Substantial progress has been achieved in the case of graph sequences of intermediate density. Right-convergence of graph sequences has been defined for intermediate densities, and limit objects in the form of Markov spaces (measurable Markov chains with a stationary distribution) and double measure spaces (Markov spaces with an additional node measure). A crucial question emerged about the definition of left-convergence (or local convergence); in particular, how to define subgraph densities in Markov spaces. Here an unexpected and exciting connection with the theory of orthogonal representations of graphs has been discovered. One substantial report is posted on the ArXiv; another one is almost finished, and should be publicly available within a few weeks.

Structural network theory: The main center of this research in this area is Charles University, with active cooperation with researchers in Budapest and in Paris. The main subtopics are:

Sparsity: The hierarchy of sparse classes (bounded expansion, dense nowhere) is well established and is the subject of intensive research by many people. For monotone classes, this hierarchy mirrors a classical hierarchy in model theory (stability, NIP), with the notable exception of the dividing line delimiting polynomial expansion, which is equivalent to the existence of strongly sublinear separators. For hereditary classes, the notion of structural sparsity is more elusive and is the object of our current studies. All these sparse classes allow to obtain efficient algorithms (FPT) for pattern counting and, more generally, for model checking.

Logical limits: Among the many equivalent characterizations of nowhere denseness, which is (for monotone classes) the main dividing line between sparse and dense classes, there is a characterization in terms of the existence of particular limit objects, the modelings (i.e. totally Borel structures with a probability distribution on the domain). The underlying theory of structural limits (based on first-order property satisfaction statistics) is a general setting with applications to clustering and is particularly interesting for bounded treewidth modelings, for which a mass transport principle fully applies.

Ordered structures are studied from an algorithmic and extremal point of view.

Of particular interest is the newly defined twin-width invariant.

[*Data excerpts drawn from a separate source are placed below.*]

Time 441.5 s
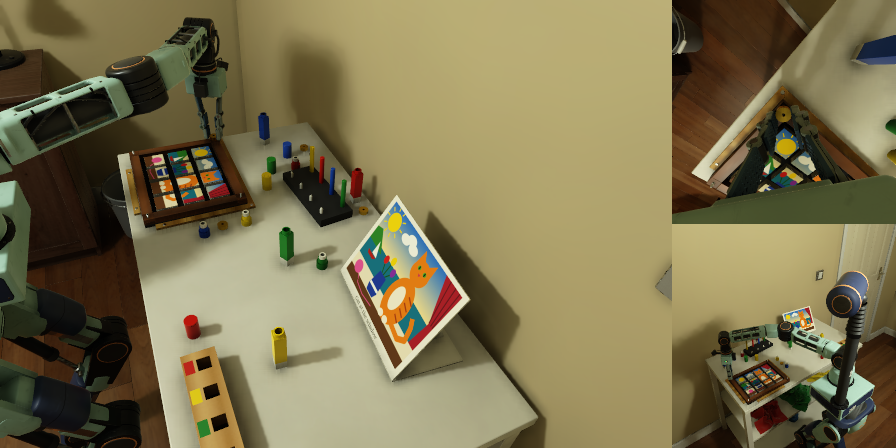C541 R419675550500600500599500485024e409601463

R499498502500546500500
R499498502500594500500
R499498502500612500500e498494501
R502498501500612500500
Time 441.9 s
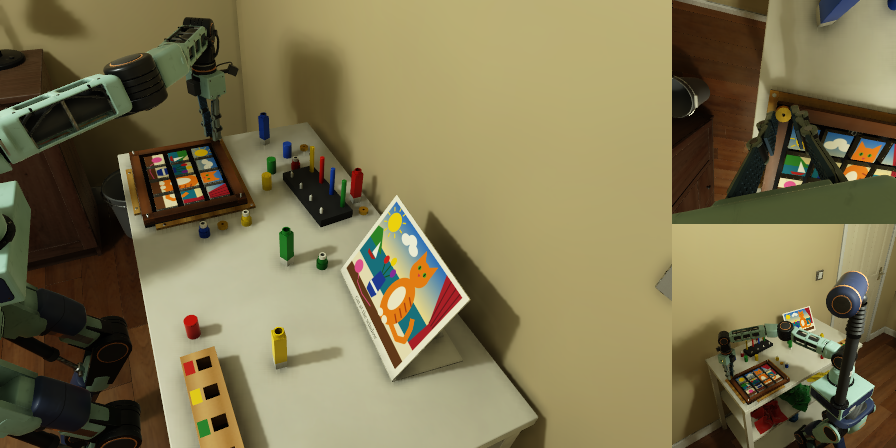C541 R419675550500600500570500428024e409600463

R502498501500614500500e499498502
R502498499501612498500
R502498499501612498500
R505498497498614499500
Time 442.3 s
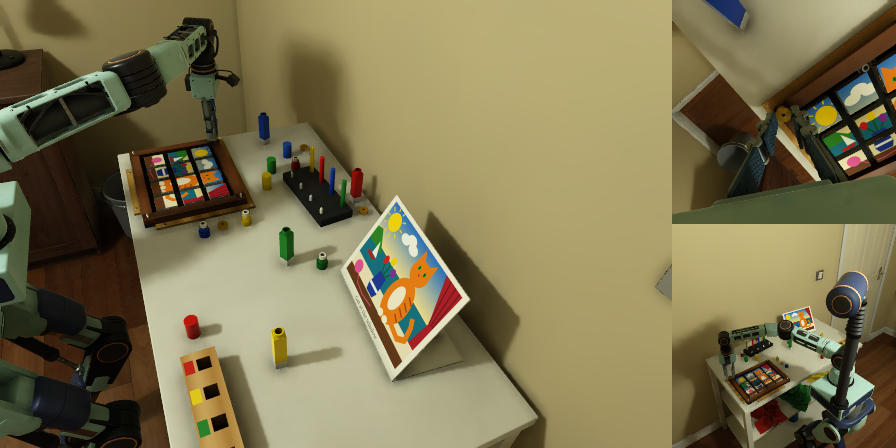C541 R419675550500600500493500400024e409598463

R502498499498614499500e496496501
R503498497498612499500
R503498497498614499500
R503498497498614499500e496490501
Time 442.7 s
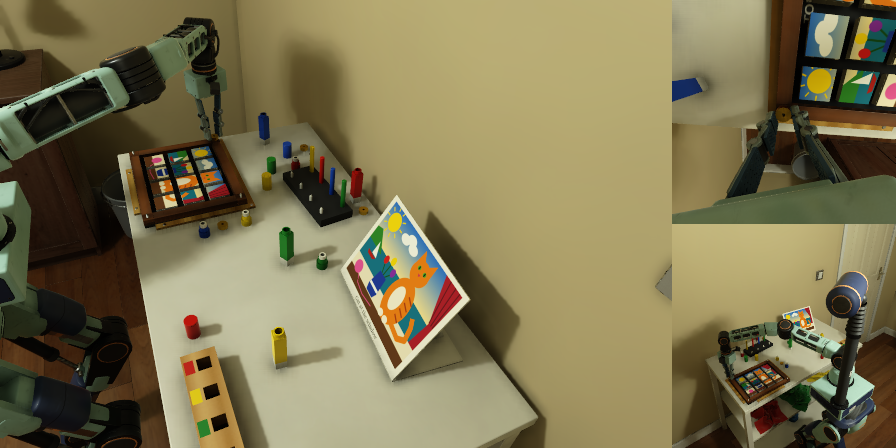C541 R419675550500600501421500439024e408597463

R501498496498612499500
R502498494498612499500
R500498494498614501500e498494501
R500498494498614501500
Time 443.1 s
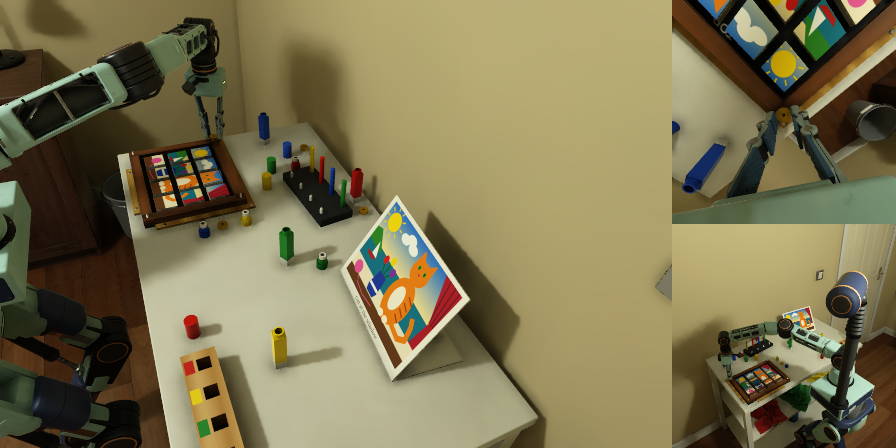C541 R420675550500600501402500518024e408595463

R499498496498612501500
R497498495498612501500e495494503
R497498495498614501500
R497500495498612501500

Graphs with bounded twin-width are intuitively those that can be created by inductively splitting a vertex so that the maximum accumulated error is kept locally bounded. It is remarkable that for classes of ordered graphs, having bounded twin-width coincides with the model theoretical property of being NIP.

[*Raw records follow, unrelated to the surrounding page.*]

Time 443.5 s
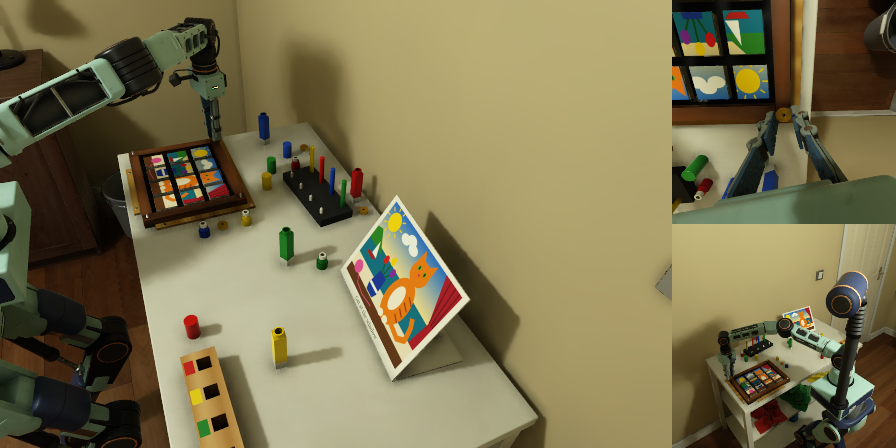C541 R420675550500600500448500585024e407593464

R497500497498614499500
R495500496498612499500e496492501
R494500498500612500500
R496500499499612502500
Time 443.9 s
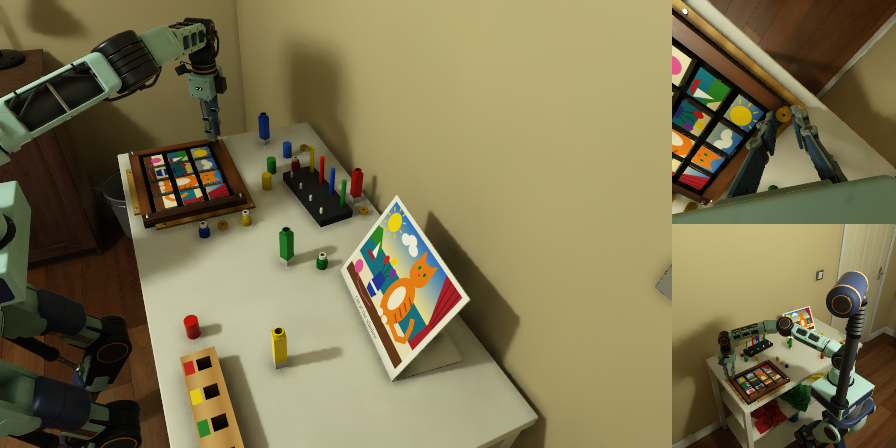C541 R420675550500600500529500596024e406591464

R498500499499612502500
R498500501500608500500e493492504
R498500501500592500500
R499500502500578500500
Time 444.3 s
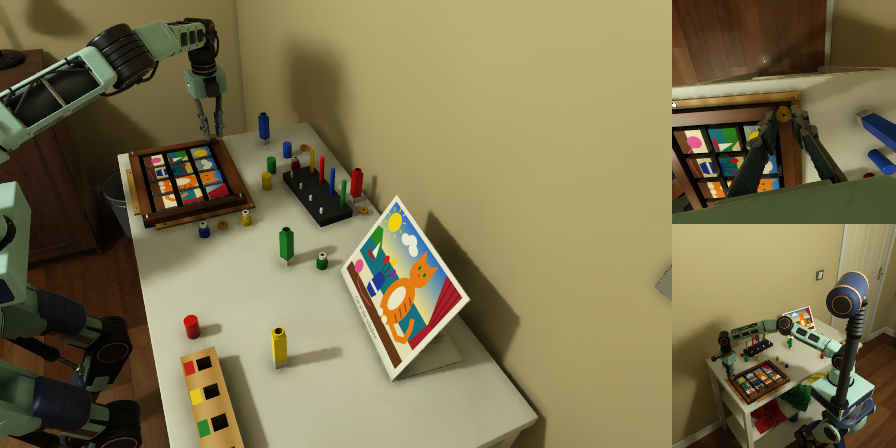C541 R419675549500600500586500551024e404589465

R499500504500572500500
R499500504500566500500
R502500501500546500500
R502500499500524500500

Universality: This classical model theoretic problems is cast into new context of EPPA problems and other group properties and homogeneity in general. Tree growing procedures with special products may have relevance to dynamics of networks. Universality reasoning also leads to new representation of planar and proper minor closed classes with many applications.

Structural Ramsey theory (particularly in relationship with Ramsey classes) has recently been revitalized both with strong finite theorems and big Ramsey degrees for countable structures.

Strong connection of this area with topological dynamics leads to many applications and interesting problems. The implications of these results for unavoidable configurations and canonical forms of motifs in networks are under investigation.